3. Since the petitioners are taken by surprise by such an
affidavit being introduced at this stage, primarily to
accommodate them, we place this matter on 9th April 2018.

4. We refuse the request made by Mr.Patki, learned AGP to
file additional affidavit of the State, for, then there is no end to
the pleadings and additional pleadings. This would mean a
matter which raised the issue of larger public interest, will not
be decided in the coming future and would remain pending.
The request made by the state Government’s advocate is
refused. We grant liberty to the petitioners alone to place
response in writing by way of affidavit to this additional
affidavit of fourth respondent. The same shall be filed on or
before 2nd April 2018 with advance copy to the advocates for
respondents. Stand over to 9th April, 2018.”
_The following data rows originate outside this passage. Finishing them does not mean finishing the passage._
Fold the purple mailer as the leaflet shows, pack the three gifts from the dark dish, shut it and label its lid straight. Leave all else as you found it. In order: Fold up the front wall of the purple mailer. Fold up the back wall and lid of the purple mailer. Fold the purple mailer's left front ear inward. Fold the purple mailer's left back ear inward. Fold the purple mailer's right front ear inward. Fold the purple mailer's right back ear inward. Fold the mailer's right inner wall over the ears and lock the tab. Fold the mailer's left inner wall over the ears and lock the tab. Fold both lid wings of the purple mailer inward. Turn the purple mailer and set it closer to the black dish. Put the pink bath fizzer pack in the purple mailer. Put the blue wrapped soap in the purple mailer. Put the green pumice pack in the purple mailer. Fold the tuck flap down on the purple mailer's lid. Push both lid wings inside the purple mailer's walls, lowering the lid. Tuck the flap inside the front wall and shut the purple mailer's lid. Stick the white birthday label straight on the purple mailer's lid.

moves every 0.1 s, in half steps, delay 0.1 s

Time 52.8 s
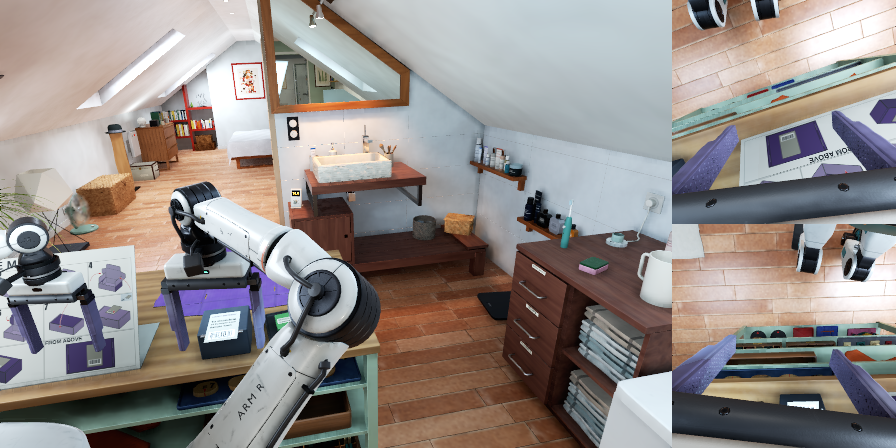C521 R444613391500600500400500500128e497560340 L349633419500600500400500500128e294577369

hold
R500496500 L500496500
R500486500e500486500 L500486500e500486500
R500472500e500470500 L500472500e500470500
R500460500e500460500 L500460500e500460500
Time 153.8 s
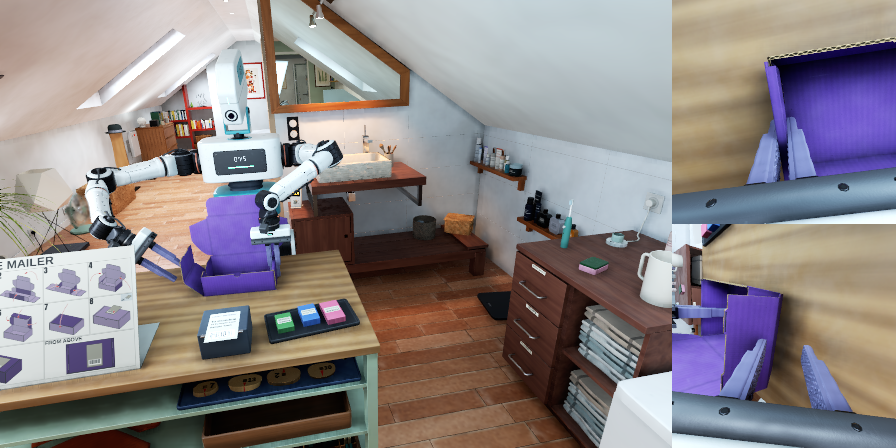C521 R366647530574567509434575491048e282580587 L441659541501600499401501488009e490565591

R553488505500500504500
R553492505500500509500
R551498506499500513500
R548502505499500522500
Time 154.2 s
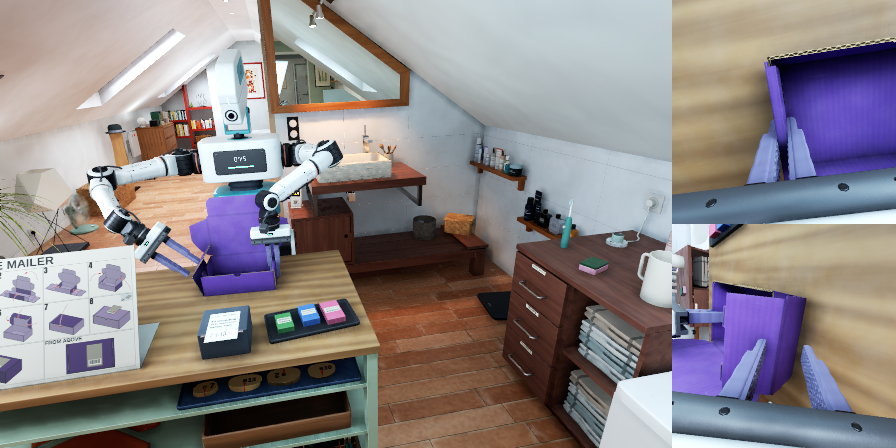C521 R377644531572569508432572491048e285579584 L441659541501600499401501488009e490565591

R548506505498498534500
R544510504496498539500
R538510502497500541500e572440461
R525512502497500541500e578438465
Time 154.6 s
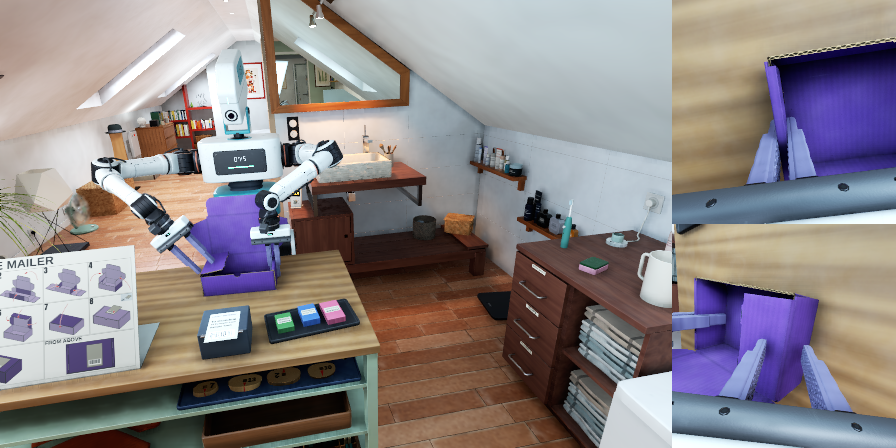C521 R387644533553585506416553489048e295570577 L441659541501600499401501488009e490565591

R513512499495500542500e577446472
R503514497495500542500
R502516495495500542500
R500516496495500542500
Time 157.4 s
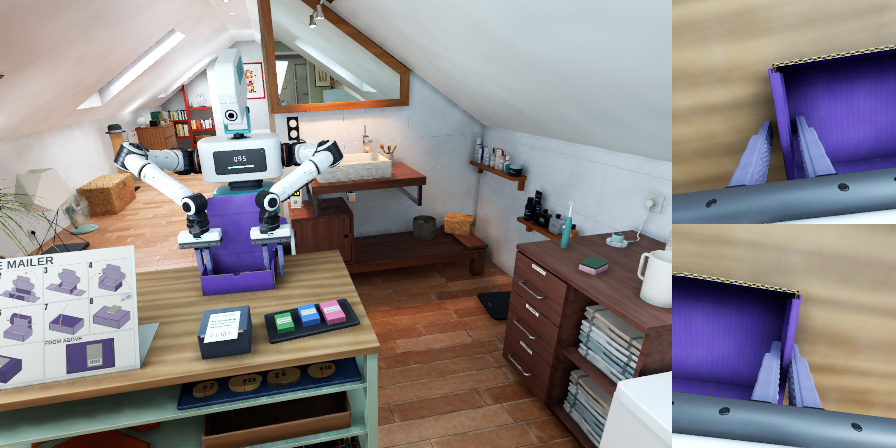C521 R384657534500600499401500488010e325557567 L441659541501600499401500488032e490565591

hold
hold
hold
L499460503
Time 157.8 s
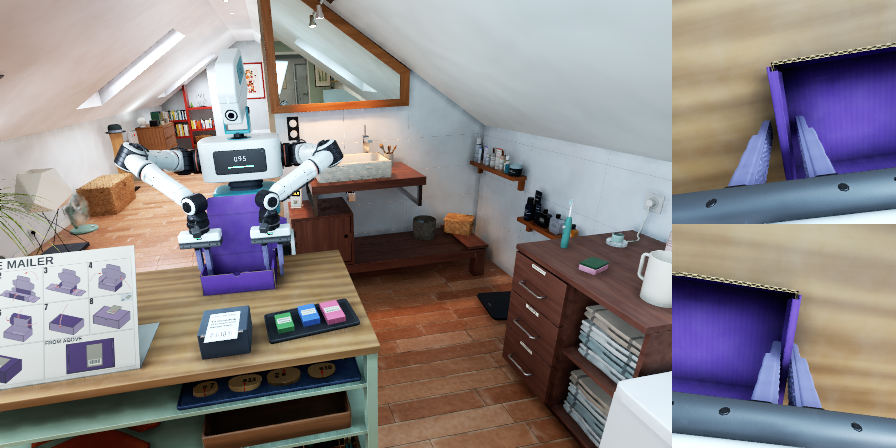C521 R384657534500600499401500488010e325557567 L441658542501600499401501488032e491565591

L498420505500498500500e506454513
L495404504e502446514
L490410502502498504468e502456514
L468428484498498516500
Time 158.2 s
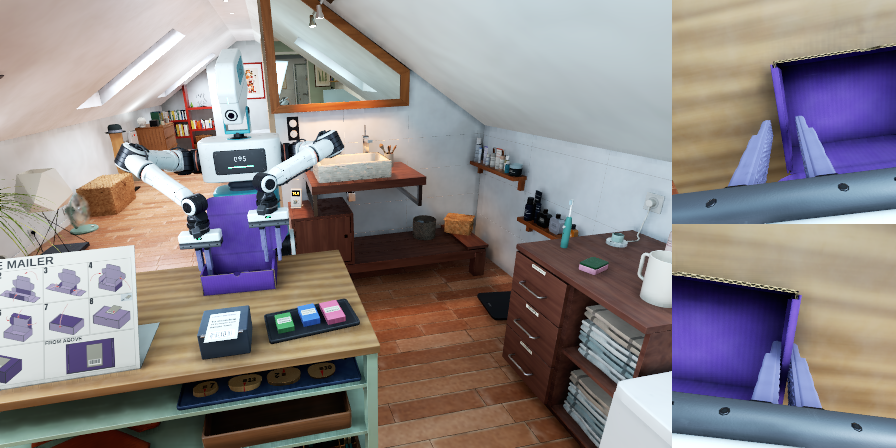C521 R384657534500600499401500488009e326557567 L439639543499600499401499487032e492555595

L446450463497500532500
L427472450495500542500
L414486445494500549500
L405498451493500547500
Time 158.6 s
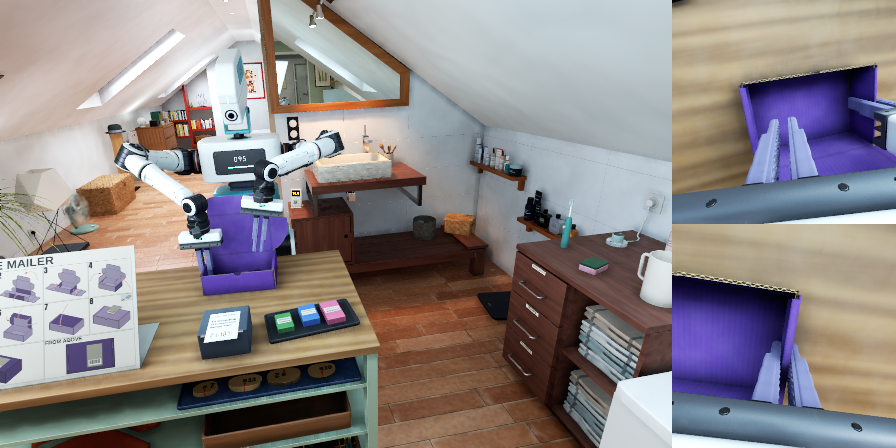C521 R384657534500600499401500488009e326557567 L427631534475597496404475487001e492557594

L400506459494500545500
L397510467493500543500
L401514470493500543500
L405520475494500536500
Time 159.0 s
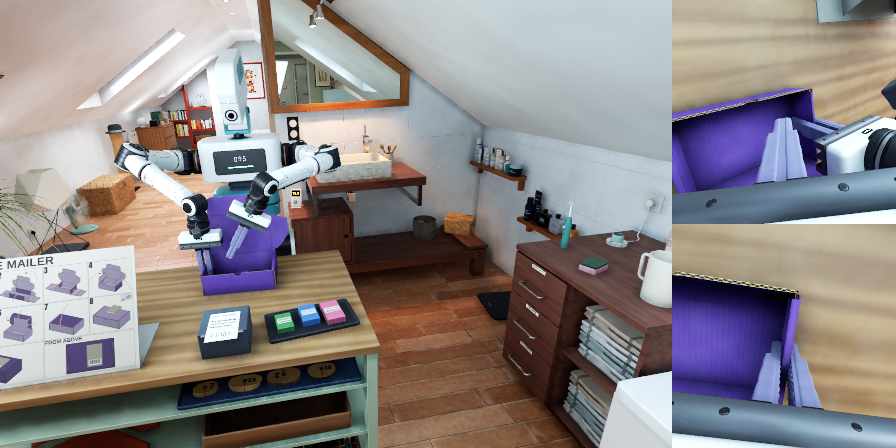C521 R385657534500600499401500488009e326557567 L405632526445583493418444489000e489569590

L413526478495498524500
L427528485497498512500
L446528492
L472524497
31. Pursuant to that order, the additional affidavits tendered by

the State Government and respondent no. 4 were taken on record

and the petitioners were permitted to file a rejoinder. They filed

this rejoinder to deal with the additional affidavit of respondent

no. 4. In that, while reiterating their contentions, it is stated that

in the year 1969, when Aarey Milk Colony was handed over to the

Sanjay Gandhi National Park, many of the said establishments

were already in existence and entire area of Aarey, along with all

these establishments, was handed over to Forest Department/

Sanjay Gandhi National Park Management. This fact is recorded

in the Forest Development Corporation of Maharashtra Ltd.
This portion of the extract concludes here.